Recently on the book blog:

John Adams

(paid link)

This book had been sitting on my shelf for a long time, so long that I've completely forgotten how, when, or why I got it. But it eventually worked its way to the top of the non-fiction pile of my book-picking system. The main text is a hefty 651 pages, which factors nicely into a 21-day reading schedule of 31 pages/day.

It's really pretty good. As you might expect, given that it won the Pulitzer back in 2002. The author, David McCullough, performed a massive amount of scholarship, digging through primary documents of the era, and bringing everything to life with his evocative prose.

It's a welcome correction to what I (dimly) remembered from high school US History: Adams was a Bad President who made a direct assault on the Constitution's First Amendment with the Alien and Sedition Acts, but fortunately Thomas Jefferson got in and saved the country.

Not quite. The Acts were four in number, three were simply allowed to expire. Remaining was the "Alien Enemies Act", which did not expire, and was not repealed. And was used in the War of 1812 (against Brits), WWI (against nationals of the "Central Powers"), and WWII (against Germans, Italians, and (mostly) Japanese). And now Trump is using it (so far) to deport Venezuelans.

Anyway: in addition to straight biography, there's a lot of accompanying history that provides the context to Adams' life. He was a tireless advocate for American independence from Britain, at a time when that was far from a sure thing. During the Revolutionary War, he played an important role in getting the French to keep the Brits off balance.

Overall, McCullough lends some balance to the characters of the era. Adams comes off very well, although with persistent flaws of vanity and temper. Current idols Jefferson, Franklin, and Hamilton are taken down a notch or two.

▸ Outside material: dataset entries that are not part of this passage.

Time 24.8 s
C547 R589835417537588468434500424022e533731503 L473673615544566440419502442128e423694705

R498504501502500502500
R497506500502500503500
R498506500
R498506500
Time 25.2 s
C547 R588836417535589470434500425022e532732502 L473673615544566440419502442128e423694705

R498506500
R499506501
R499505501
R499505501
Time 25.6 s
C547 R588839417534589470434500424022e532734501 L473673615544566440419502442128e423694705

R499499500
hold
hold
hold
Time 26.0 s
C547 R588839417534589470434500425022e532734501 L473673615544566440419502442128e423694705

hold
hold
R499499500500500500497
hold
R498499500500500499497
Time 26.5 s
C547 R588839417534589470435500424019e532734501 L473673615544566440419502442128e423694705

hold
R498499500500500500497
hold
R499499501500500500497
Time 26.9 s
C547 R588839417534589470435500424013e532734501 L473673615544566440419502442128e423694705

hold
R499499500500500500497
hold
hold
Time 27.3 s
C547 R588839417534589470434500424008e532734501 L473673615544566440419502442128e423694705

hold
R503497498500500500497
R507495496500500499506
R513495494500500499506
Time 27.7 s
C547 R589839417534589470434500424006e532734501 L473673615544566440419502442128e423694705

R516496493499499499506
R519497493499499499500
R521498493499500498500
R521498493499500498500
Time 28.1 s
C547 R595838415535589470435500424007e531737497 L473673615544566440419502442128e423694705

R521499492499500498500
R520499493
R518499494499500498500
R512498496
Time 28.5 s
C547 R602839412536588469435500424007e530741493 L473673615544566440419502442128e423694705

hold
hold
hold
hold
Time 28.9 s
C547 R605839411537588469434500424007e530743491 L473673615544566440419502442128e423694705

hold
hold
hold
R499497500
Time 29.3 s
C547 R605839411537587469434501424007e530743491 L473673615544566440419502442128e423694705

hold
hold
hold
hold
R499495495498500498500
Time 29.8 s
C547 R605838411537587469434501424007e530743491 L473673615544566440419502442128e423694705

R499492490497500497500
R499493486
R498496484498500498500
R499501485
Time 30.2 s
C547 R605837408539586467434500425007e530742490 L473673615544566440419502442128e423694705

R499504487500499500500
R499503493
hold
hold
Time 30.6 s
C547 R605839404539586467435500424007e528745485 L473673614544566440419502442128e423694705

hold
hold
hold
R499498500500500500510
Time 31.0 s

There are a lot of great anecdotes. One of my favorites was a story Ben Franklin told Thomas Jefferson, who was dismayed by the surgery the Continental Congress was performing on his draft of the Declaration of Independence.

[Franklin] had once known a hatter who wished to have a sign made saying John Thompson, Hatter, Makes and Sells hats for ready money, this to be accompanied by a picture of a hat.But the man had chosen first to ask the opinion of friends, with the result that one word after another was removed as superfluous or redundant, until at last the sign was reduced to Thompson's name and the picture of the hat.

Well, I chuckled.

Along the way, I discovered that Adams was not a fan of New Hampshire's John Sullivan (born in Somersworth, just a couple miles up the road from Pun Salad Manor); he was suspected of Loyalist sympathies. (That turned out not to be the case.)

Just one more: in his long and (mostly) happy post-presidential retirement, Adams was a voracious reader. He especially liked this, from a famous Cicero essay:

For as I like a young man in whom there is something of the old […], so I like an old man in whom there is something of the young; and he who follows this maxim, in body will possibly be an old man but he will never be an old man in mind.

And, as an old man myself, I find that to be excellent advice.